Philosophie du droit /constitutionnel
Vers une persécution !
L'accès
véritable au droit constitutionnel suppose la maîtrise d'éléments
de philosophie du droit.
Une approche descriptive, voire
analytique des textes constitutionnels et de la jurisprudence des
cours constitutionnelles ne saurait suffire. Les grands juristes
constitutionnalistes français (tels Hauriou, Burdeau...) l'avaient
admis. Leurs manuels comportaient tous une partie à
portée philosophique. Ce n'est plus le cas ou presque pour les
manuels contemporains, notamment en France.

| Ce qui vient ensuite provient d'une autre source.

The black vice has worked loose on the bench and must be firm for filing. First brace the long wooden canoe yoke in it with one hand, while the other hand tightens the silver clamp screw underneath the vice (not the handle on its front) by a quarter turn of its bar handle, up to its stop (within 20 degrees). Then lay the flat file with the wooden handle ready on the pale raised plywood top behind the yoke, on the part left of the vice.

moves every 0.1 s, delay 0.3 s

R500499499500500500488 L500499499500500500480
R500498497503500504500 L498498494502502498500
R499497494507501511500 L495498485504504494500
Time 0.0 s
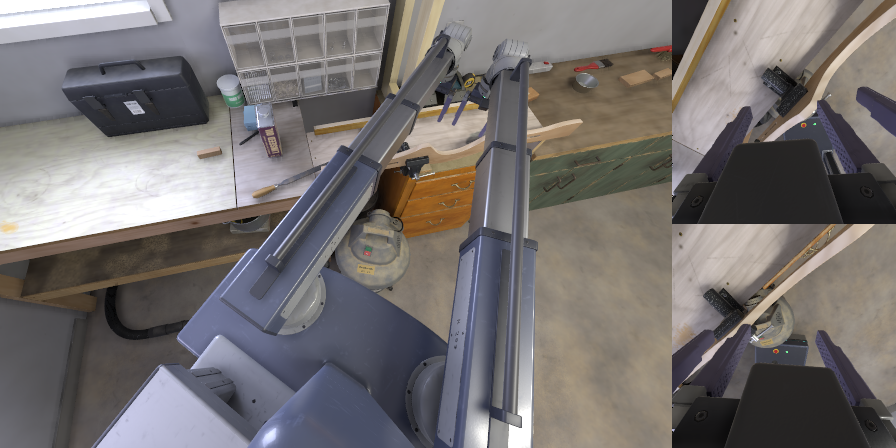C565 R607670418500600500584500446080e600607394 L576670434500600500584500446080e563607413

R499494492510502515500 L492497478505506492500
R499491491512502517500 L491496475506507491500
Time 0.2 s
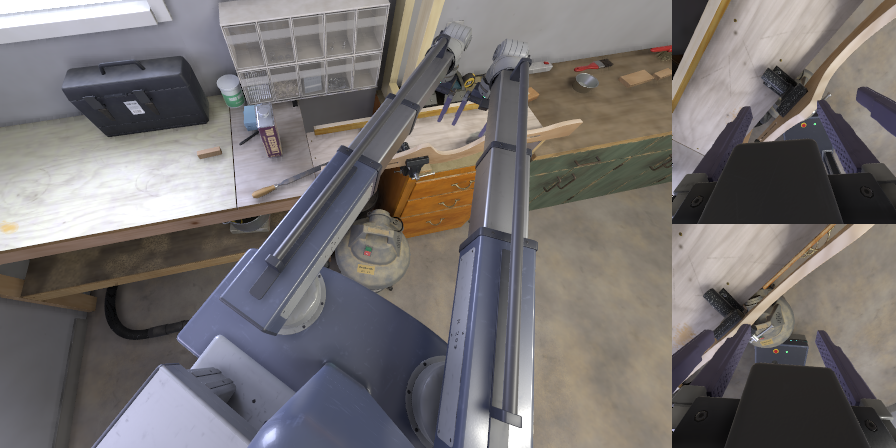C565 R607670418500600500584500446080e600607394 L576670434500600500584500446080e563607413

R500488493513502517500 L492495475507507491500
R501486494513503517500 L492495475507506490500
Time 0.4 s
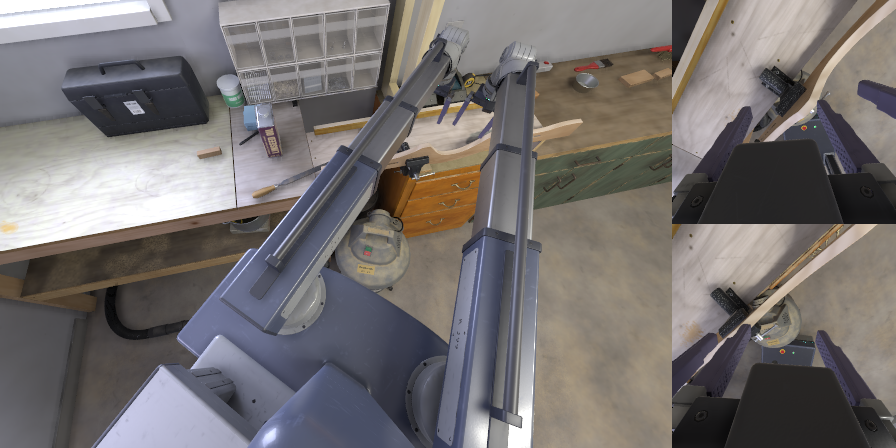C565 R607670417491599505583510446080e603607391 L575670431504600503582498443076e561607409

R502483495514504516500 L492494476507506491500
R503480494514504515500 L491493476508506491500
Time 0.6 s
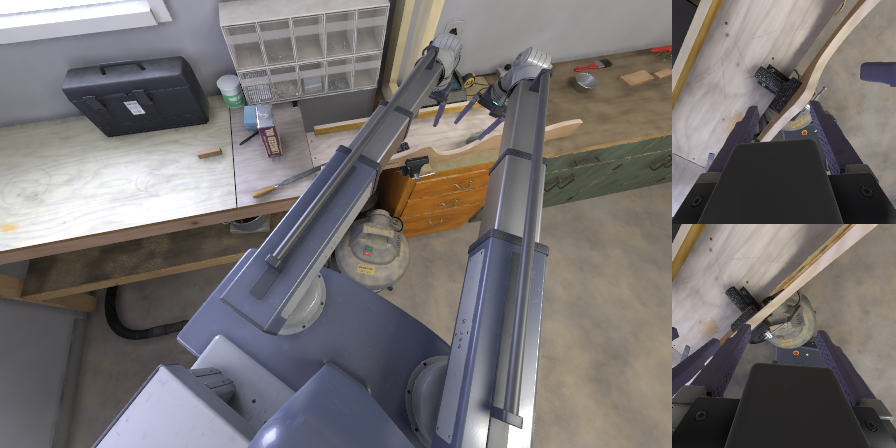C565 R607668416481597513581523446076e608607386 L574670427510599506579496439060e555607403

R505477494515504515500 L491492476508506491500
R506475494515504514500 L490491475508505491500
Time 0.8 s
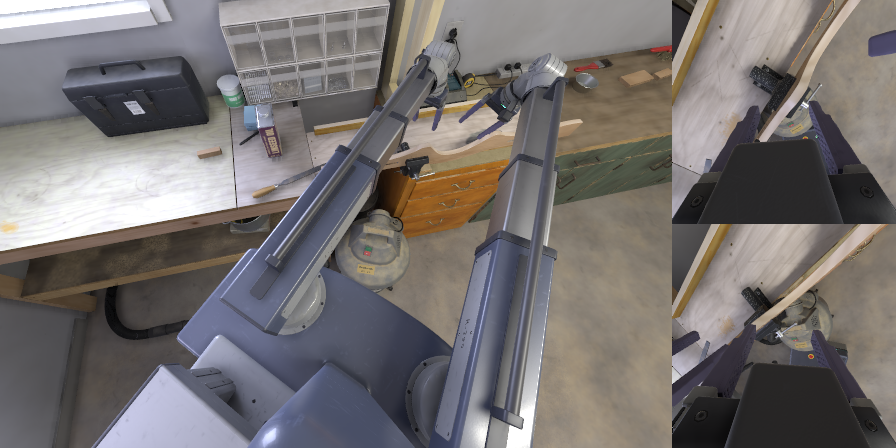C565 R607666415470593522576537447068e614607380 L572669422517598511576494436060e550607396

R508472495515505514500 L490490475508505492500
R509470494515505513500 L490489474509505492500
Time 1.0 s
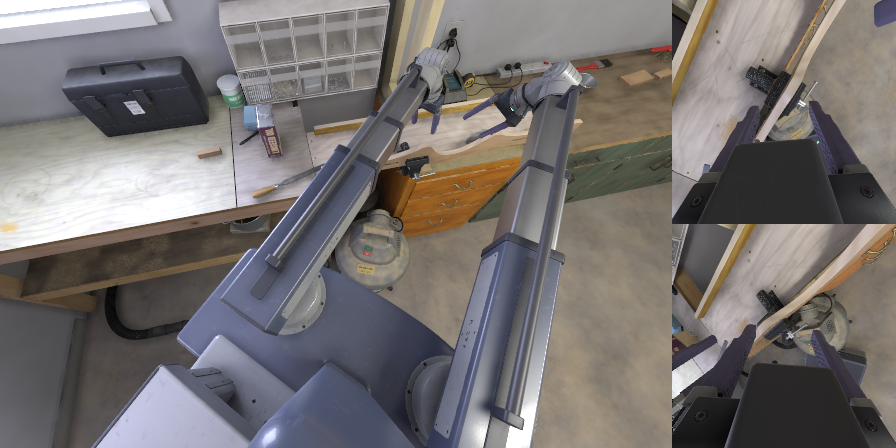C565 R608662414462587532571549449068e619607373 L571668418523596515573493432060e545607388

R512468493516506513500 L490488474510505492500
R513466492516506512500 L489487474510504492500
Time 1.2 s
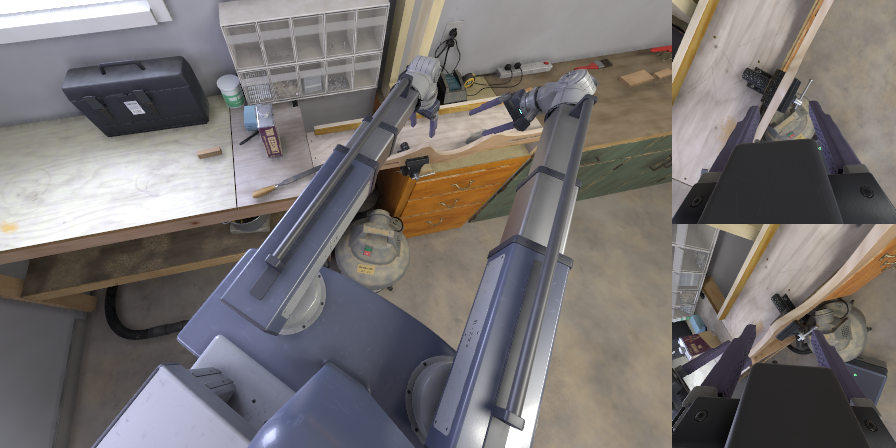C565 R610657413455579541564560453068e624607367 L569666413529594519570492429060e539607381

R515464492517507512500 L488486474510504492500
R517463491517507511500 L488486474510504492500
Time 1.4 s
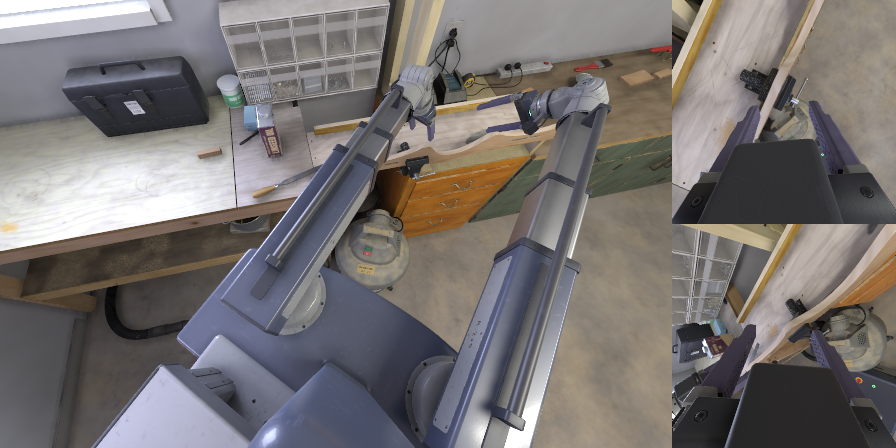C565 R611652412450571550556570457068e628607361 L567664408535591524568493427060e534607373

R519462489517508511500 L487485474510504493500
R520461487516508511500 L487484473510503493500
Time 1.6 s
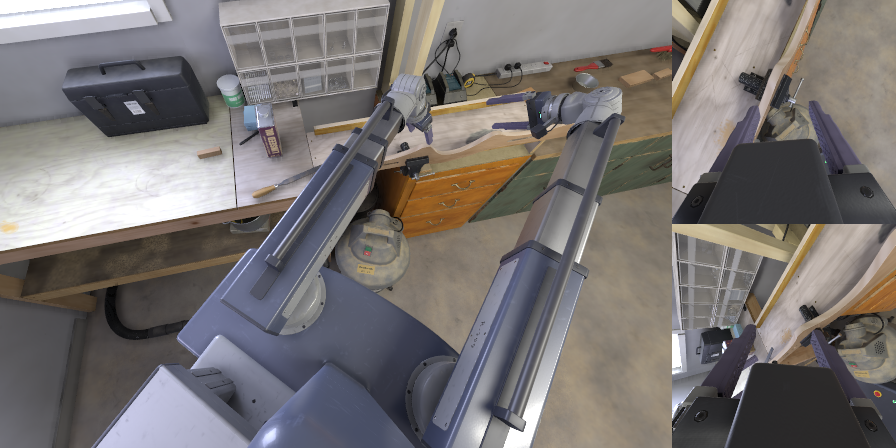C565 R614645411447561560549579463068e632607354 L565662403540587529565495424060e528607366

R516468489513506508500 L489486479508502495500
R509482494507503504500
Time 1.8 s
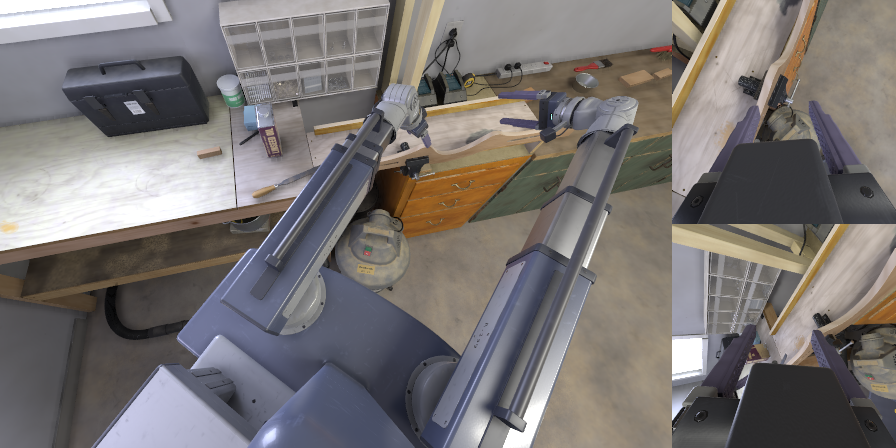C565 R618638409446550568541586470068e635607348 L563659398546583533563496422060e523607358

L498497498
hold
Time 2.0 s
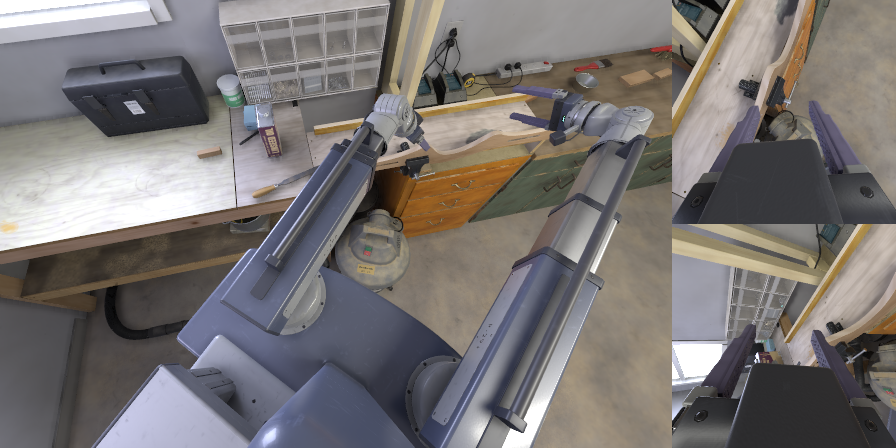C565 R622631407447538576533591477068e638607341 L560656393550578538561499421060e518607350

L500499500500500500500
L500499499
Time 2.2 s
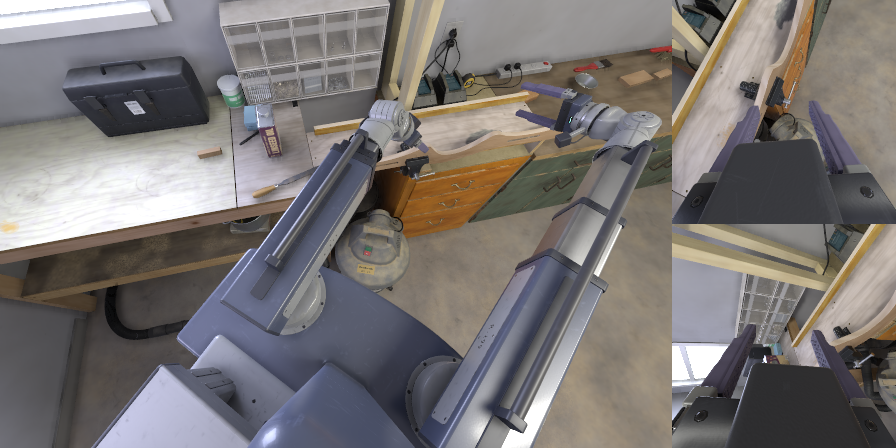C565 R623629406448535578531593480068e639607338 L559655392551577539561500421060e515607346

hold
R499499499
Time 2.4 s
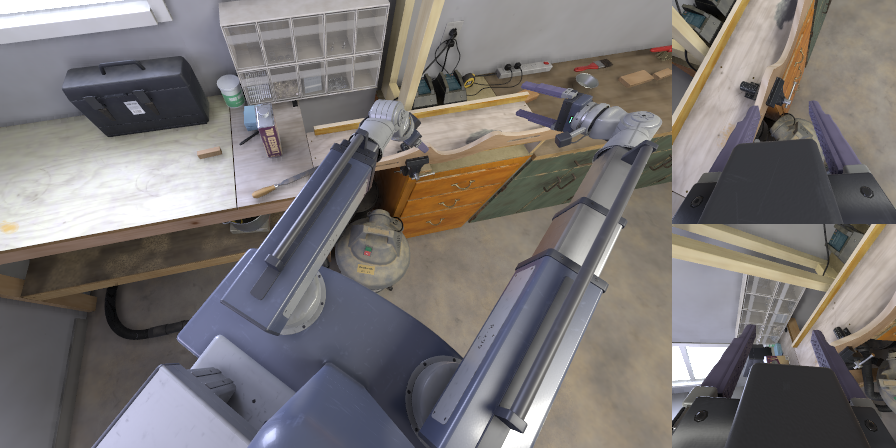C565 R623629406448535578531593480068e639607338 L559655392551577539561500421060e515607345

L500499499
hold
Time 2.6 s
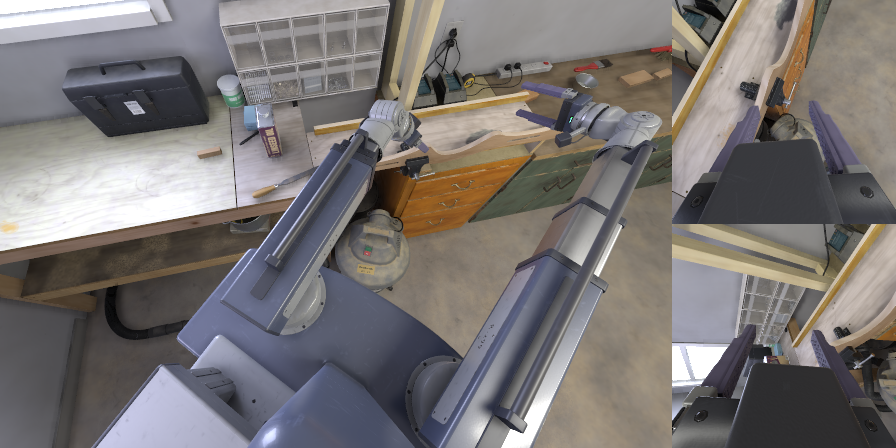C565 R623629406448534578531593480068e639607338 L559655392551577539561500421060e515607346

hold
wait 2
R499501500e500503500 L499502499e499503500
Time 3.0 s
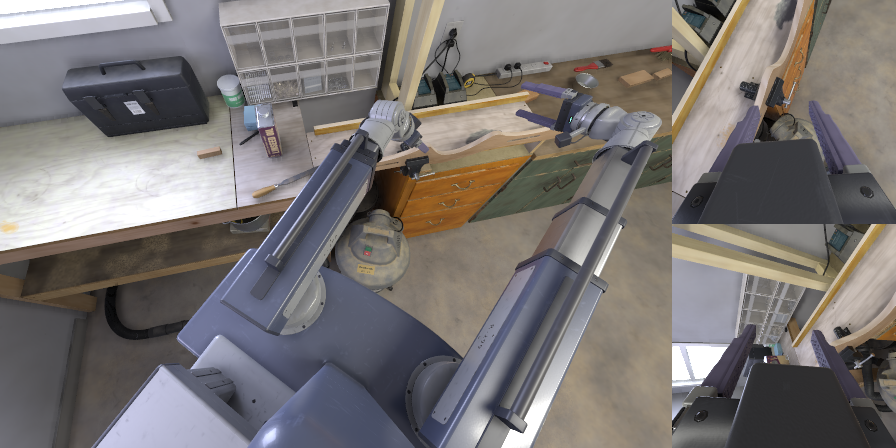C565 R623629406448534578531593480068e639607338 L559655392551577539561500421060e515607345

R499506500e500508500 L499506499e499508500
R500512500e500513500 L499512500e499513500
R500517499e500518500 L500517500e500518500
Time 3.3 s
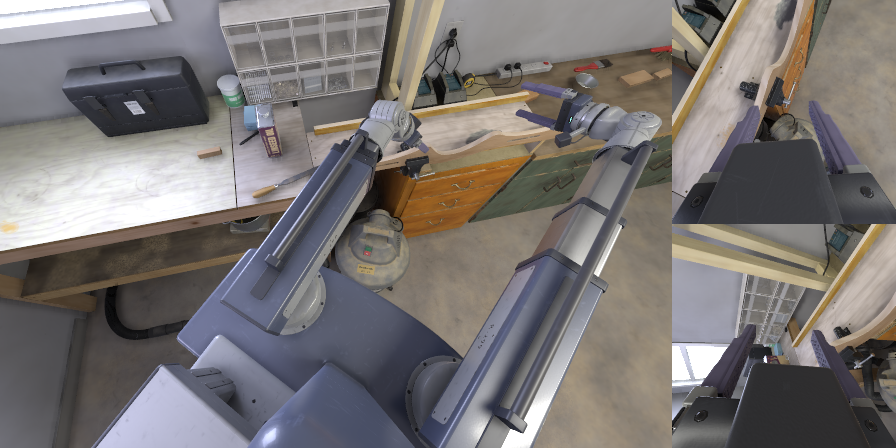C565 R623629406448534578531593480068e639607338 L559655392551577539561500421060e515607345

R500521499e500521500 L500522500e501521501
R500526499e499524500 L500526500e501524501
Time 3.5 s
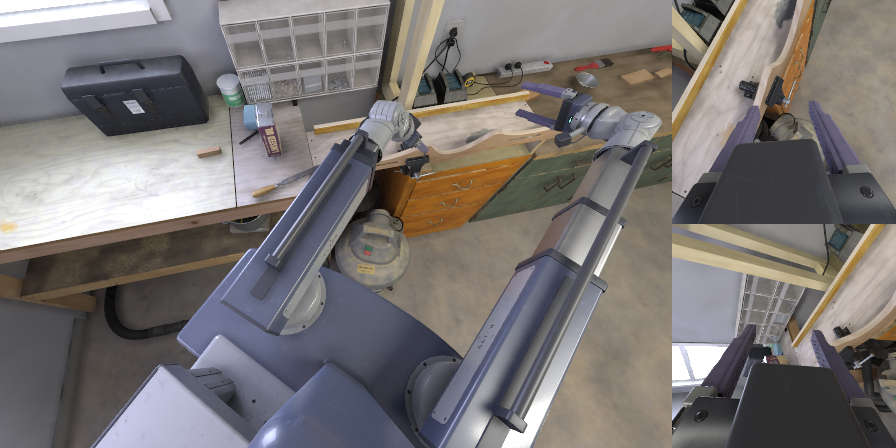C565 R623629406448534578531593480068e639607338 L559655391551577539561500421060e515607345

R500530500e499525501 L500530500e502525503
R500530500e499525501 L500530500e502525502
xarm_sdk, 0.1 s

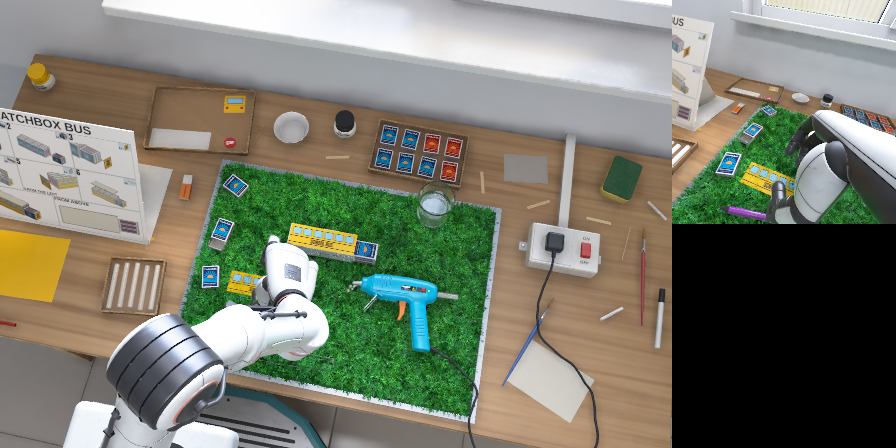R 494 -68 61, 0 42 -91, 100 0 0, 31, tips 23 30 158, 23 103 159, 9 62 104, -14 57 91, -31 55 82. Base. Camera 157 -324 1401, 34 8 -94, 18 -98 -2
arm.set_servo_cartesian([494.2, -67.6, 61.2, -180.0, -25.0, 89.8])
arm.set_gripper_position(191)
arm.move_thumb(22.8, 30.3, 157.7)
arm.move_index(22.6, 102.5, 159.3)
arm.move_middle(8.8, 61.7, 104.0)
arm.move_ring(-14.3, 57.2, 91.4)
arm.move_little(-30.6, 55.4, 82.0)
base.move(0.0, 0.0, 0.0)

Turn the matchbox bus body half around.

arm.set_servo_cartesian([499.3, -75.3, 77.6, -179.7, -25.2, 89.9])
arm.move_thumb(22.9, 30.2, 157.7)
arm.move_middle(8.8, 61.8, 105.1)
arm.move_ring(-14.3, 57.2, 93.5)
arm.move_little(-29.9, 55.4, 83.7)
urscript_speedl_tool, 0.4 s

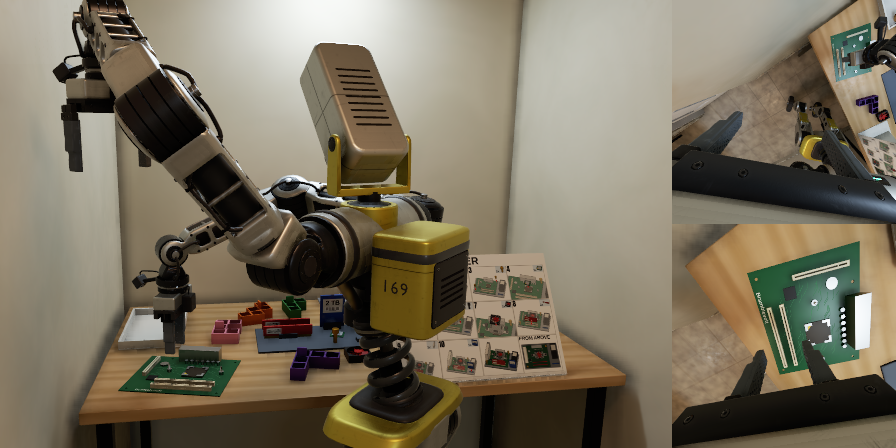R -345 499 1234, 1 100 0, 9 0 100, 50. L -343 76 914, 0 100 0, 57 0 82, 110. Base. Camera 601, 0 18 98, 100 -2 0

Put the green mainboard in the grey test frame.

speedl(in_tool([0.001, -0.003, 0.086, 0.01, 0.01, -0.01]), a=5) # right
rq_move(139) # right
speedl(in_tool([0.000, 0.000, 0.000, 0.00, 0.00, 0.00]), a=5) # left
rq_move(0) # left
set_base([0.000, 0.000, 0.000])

Il n'existe pas aujourd'hui de philosophie constitutionnelle vivante. Aucun juriste dans la période contemporaine n'a pu ou voulu développer une doctrine du droit originale avec son compartiment constitutionnaliste. Certes, des thèses et des articles assez rares s'appuient sur des éléments philosophiques ; mais ces éléments se réfèrent inévitablement à des doctrines (positiviste, réaliste, décisionniste, etc.) anciennes, réinterprétées ou adaptées. Kelsen est sans doute en Europe un des derniers juristes qui nous a donné une ontologie juridique capable de refonder la théorie et la méthodologie du droit constitutionnel. S'interroger sur le déclin de la philosophie du droit constitutionnel supposerait sans doute que l'on réfléchisse plus largement sur le déclin de la métaphysique en Occident. Un déclin qui se manifeste par le triomphe d'une approche technicienne ou positiviste du droit : l'utilisation du terme de théorie au lieu de philosophie du droit en est un indice ; tout comme l'absence de formation philosophique des dits "théoriciens du droit" ou partisans d'une "théorie du droit" qui se contentent en conséquence des réfléchir sur les notions juridiques sans se référer à leur signification métaphysique et théologique.
Il
est évident que la technicisation du droit et
de l'Université participent de ce déclin. Ainsi, les
universités n'enseignent plus que les différentes branches du droit
appliquées à tel ou tel secteur de la vie économique ou sociale.
Elles ne prennent plus en charge le droit en tant que droit ; ce qui
supposerait le développement d'enseignements de philosophie du
droit, d'épistémologie et de logique juridique ou encore de droit
comparé, d'histoire des concepts juridiques (et non des
institutions).
Relisons
Heidegger dans sa conferénce "Qu'est-ce que la métaphysique ?"
(1929) :
"Les
domaines des sciences sont très éloignés les uns des autres. Leur
façon de traiter leurs objets est radicalement différentes. Ces
disciplines multiples et dispersées ne doivent aujourd'hui leur
cohésion qu'à l'organisation technique des universités et des
facultés et ne gardent leur signification que grâce à la finalité
pratique des disciplines mêmes. Par contre, l'enracinement des
sciences dans leur fondement essentiel est bien mort".